On 12/04/22 12:35, Vincent Guittot wrote:
> On Sat, 3 Dec 2022 at 15:33, Qais Yousef <qyousef@layalina.io> wrote:
> >
> > On 12/02/22 15:57, Vincent Guittot wrote:
> >
> > > > diff --git a/kernel/sched/fair.c b/kernel/sched/fair.c
> > > > index 7c0dd57e562a..4bbbca85134b 100644
> > > > --- a/kernel/sched/fair.c
> > > > +++ b/kernel/sched/fair.c
> > > > @@ -8856,23 +8856,20 @@ static void update_cpu_capacity(struct sched_domain *sd, int cpu)
> > > >          *   * Thermal pressure will impact all cpus in this perf domain
> > > >          *     equally.
> > > >          */
> > > > -       if (sched_energy_enabled()) {
> > > > +       if (static_branch_unlikely(&sched_asym_cpucapacity)) {
> > > >                 unsigned long inv_cap = capacity_orig - thermal_load_avg(rq);
> > > > -               struct perf_domain *pd = rcu_dereference(rq->rd->pd);
> > > > +               struct cpufreq_policy *policy, __maybe_unused *policy_n;
> > > >
> > > >                 rq->cpu_capacity_inverted = 0;
> > > >
> > > > -               SCHED_WARN_ON(!rcu_read_lock_held());
> > > > -
> > > > -               for (; pd; pd = pd->next) {
> > > > -                       struct cpumask *pd_span = perf_domain_span(pd);
> > > > +               for_each_active_policy_safe(policy, policy_n) {
> > >
> > > So you are looping all cpufreq policy (and before the perf domain) in
> > > the period load balance. That' really not something we should or want
> > > to do
> >
> > Why is it not acceptable in the period load balance but acceptable in the hot
> > wake up path in feec()? What's the difference?
> 
> This patch loops on all cpufreq policy in sched softirq, how can this
> be sane ? and not only in eas mode but also in the default asymmetric

Hmm I'm still puzzled. Why it's not sane to do it here but it's okay to do it
in the wake up path in feec()?

AFAICT the number of cpufreq policies and perf domains have 1:1 mapping. In
feec() we not only loop perf domains, but we go through each cpu of each domain
to find max_spare_cap then compute_energy(). Which is more intensive.

In worst case scenario where there's a perf domain for each cpu, then we'll
loop through every CPU *and* compute energy its energy cost in the wake up
path.

Why it's deemed acceptable in wake up path which is more critical AFAIU but not
period load balance which is expected to do more work? What am I missing?

> performance  one.
> 
> This inverted detection doesn't look like the right way to fix your
> problem IMO. That being said, i agree that I haven't made any other
> proposal apart that I think that you should use a different rules for
> task and for overutilized and part of your problem comes from this.

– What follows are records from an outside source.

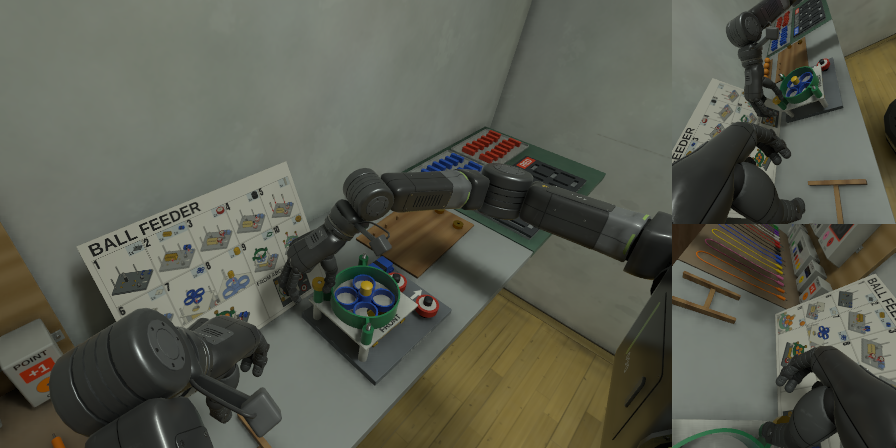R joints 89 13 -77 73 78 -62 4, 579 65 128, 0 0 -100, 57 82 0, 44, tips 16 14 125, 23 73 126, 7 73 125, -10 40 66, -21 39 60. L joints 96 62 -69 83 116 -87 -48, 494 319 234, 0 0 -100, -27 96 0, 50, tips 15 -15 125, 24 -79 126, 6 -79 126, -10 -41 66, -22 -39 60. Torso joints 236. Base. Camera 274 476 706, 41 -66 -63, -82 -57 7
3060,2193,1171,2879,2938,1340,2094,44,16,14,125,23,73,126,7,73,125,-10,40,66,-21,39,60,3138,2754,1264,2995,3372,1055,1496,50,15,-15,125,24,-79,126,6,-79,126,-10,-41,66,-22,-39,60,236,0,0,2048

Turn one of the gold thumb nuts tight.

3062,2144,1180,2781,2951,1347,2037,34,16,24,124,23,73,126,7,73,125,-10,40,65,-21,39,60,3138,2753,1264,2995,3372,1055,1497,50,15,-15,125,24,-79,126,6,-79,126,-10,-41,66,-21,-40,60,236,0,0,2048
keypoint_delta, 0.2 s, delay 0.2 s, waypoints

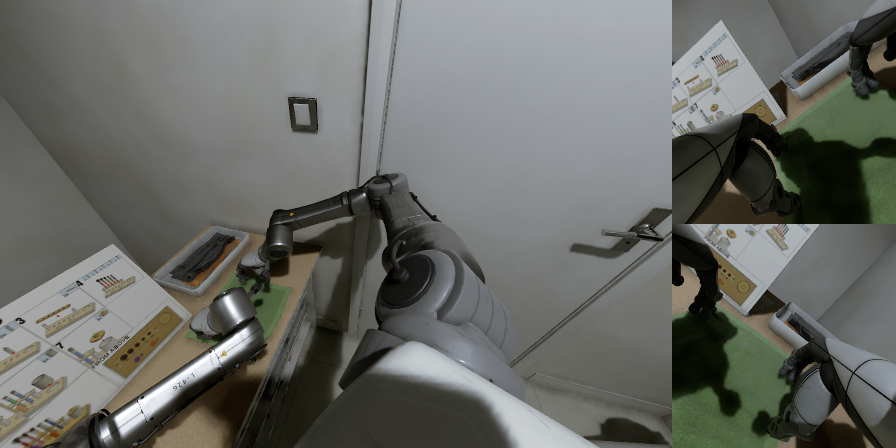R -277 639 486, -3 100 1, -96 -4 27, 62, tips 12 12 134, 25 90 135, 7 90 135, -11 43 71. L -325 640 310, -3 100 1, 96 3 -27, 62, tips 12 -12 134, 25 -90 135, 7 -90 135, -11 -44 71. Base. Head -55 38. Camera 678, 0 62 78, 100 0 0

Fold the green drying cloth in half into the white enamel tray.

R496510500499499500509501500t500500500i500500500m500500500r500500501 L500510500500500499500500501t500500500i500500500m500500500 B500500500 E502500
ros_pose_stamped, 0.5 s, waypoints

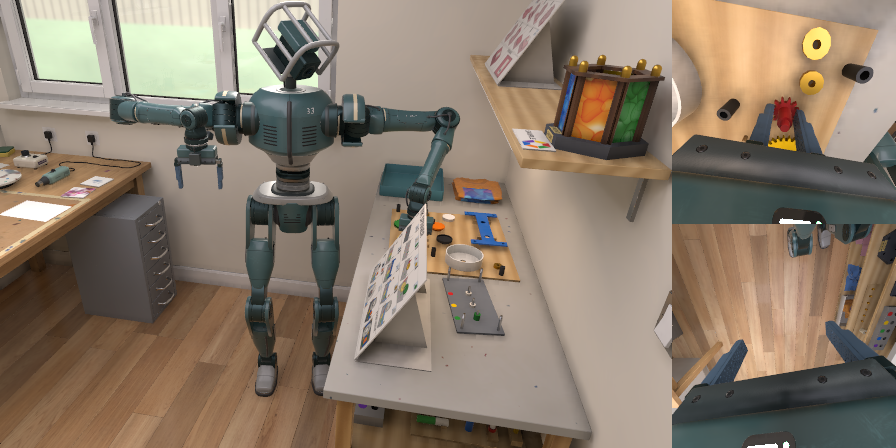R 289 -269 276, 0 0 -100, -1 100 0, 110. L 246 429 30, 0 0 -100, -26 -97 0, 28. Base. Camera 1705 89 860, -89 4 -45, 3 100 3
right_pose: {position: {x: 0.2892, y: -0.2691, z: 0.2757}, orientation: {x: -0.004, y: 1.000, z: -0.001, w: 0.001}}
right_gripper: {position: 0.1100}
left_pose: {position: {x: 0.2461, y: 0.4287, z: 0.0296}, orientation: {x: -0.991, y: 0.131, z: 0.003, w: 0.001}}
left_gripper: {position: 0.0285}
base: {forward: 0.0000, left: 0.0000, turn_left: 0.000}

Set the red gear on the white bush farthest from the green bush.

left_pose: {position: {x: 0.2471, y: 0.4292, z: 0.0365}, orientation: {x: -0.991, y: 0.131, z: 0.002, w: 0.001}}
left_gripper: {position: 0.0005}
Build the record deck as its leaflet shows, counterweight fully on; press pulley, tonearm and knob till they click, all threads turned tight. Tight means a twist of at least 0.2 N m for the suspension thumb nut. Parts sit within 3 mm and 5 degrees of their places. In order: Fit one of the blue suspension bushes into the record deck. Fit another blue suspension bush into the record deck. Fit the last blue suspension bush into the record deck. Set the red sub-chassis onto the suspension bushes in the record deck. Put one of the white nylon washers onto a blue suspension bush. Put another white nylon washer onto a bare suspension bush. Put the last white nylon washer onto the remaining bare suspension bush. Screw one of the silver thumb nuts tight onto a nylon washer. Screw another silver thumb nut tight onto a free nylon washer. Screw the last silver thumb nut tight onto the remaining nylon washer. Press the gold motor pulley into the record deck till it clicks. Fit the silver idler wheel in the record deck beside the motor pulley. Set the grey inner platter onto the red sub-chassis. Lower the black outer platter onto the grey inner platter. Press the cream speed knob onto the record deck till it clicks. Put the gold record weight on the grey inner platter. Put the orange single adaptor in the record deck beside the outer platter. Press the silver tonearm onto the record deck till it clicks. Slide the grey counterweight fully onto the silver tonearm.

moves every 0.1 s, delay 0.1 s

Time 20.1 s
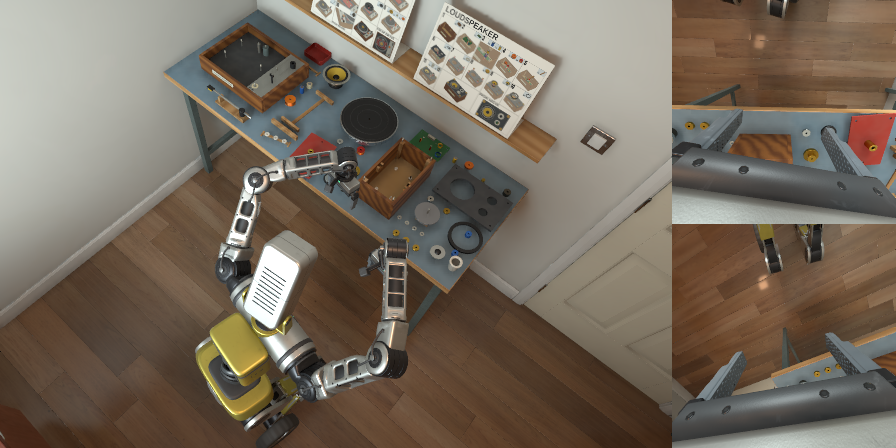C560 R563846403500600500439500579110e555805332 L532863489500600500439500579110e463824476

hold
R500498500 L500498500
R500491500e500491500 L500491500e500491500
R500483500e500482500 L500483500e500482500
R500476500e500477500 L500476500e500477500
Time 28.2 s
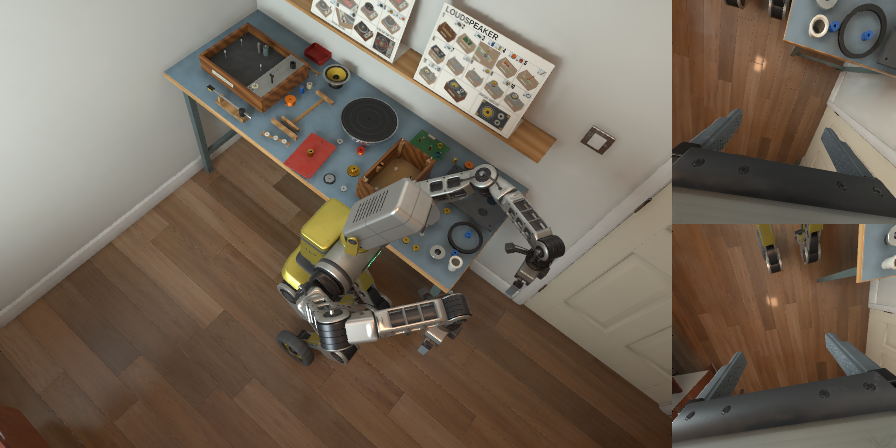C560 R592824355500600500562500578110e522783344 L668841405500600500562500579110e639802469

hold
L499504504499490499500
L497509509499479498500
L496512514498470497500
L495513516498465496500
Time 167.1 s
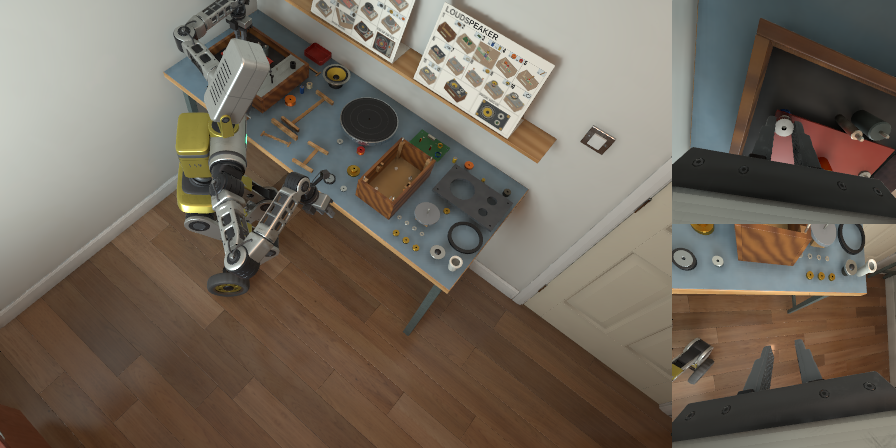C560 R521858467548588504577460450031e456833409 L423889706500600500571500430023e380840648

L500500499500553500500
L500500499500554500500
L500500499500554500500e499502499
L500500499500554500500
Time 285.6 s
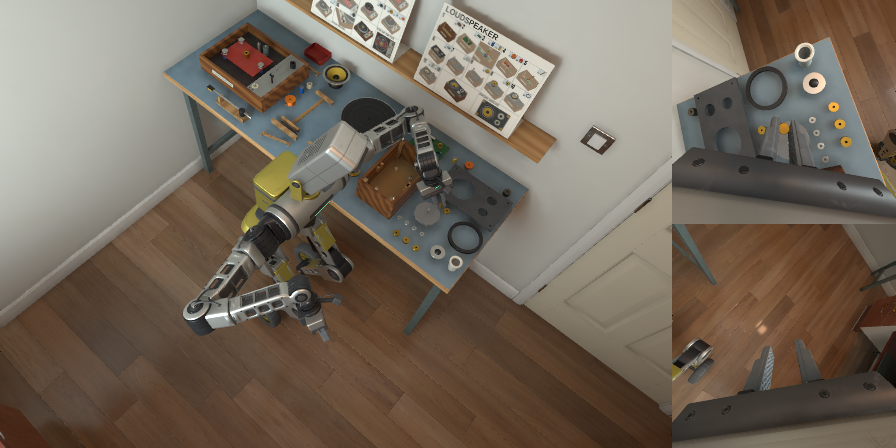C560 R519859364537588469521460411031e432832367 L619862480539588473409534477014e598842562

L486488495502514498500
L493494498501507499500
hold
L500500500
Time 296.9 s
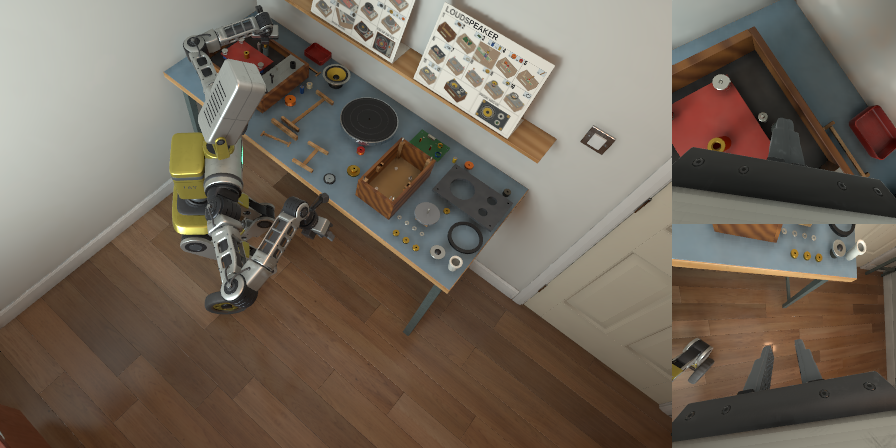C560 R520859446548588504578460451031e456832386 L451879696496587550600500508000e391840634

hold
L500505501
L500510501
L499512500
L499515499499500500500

We discussed this before; I need to revisit the thread but I can't see how
overutilized different than task will fix the issue. They should be unified by
design.

I'm all ears if there's a simpler way to address the problem :-)

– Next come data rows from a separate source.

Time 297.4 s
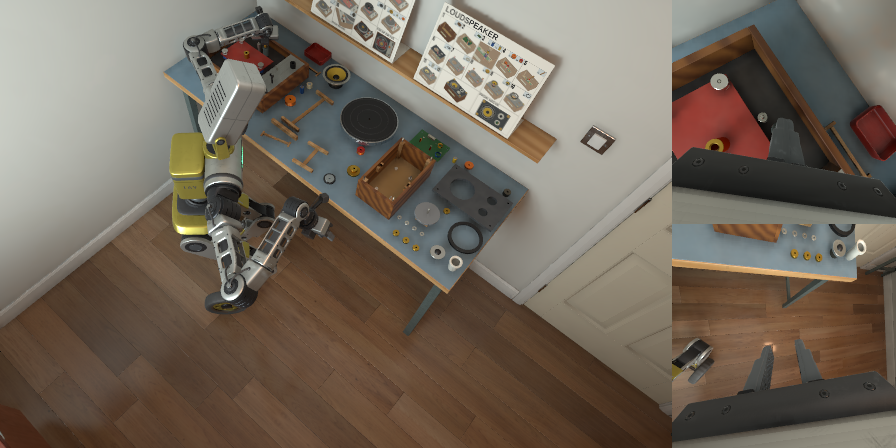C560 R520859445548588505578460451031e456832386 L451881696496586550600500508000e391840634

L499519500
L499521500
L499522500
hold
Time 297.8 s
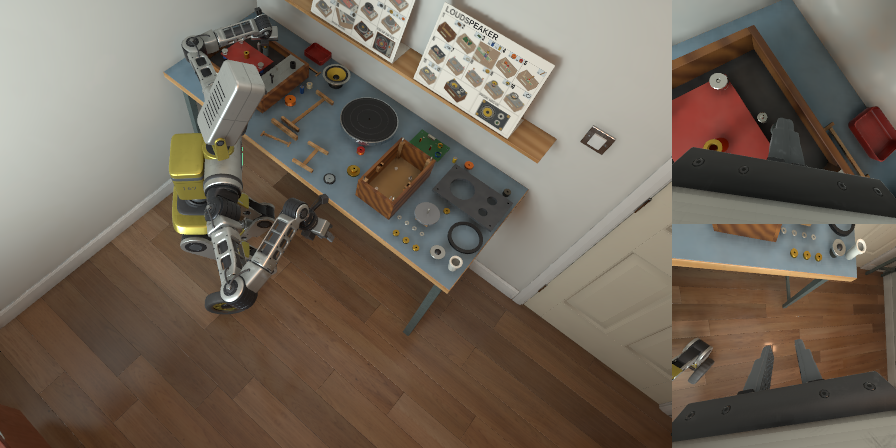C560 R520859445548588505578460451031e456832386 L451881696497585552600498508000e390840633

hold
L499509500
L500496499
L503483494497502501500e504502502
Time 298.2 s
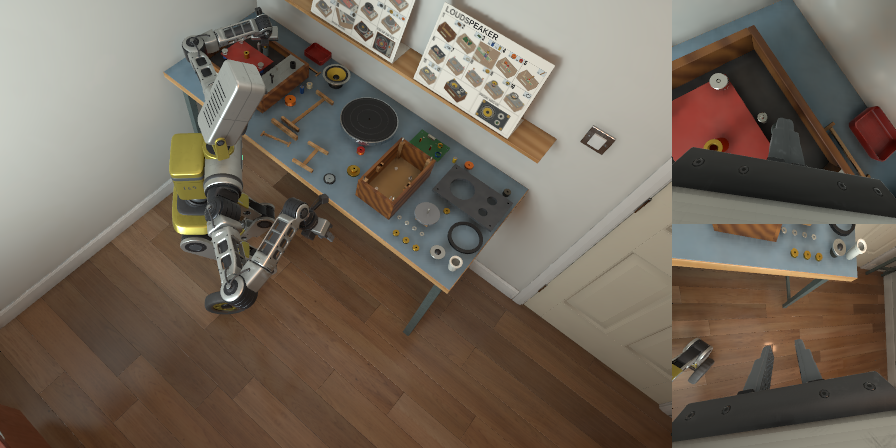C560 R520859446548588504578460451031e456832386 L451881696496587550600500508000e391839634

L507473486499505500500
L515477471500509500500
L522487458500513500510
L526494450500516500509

The problem is that thermal pressure on big cpu is not important from
uclamp perspective until it is in inversion state. It is quite common to have
a system where the medium capacity is in 500 range. If the big is under thermal
pressure that it drops to 800, then it is still a fitting CPU from uclamp
perspective. Keep in mind uclamp_min is useful for tasks whose utilization is
small So we need to be selective when thermal pressure is actually helping out
or just creating unnecessary problems.

The only other option I had in mind was to do the detection when we update the
thermal_pressure in the topology code. But that didn't look better alternative
to me.

> 
> Then this make eas and util_fits_cpu even more Arm specific and I

What is the Arm specific part about it? Why it wouldn't work on non-Arm
systems?

> still hope to merge sched_asym_cpucapacity and asym_packing a some
> levels because they looks  more and more similar but each side is
> trying to add some SoC specific policy

Oh, it seems Intel relies on asym_packing for their hybrid support approach?
I think sched_asym_cpucapacity was designed to be generic. If I gathered
correctly lack of support for SMT and inability to provide energy model outside
of DT were some required extensions.

To be honest, I personally think EAS can be useful on SMP systems and it would
be nice to enable it outside of sched_asym_cpucapacity.

I'm interested to hear more about this unification idea actually. If you feel
a bit chatty to describe in more detail how do you see this being unified, that
could be enlightening for some of us who work in this area :-)


Thanks!

--
Qais Yousef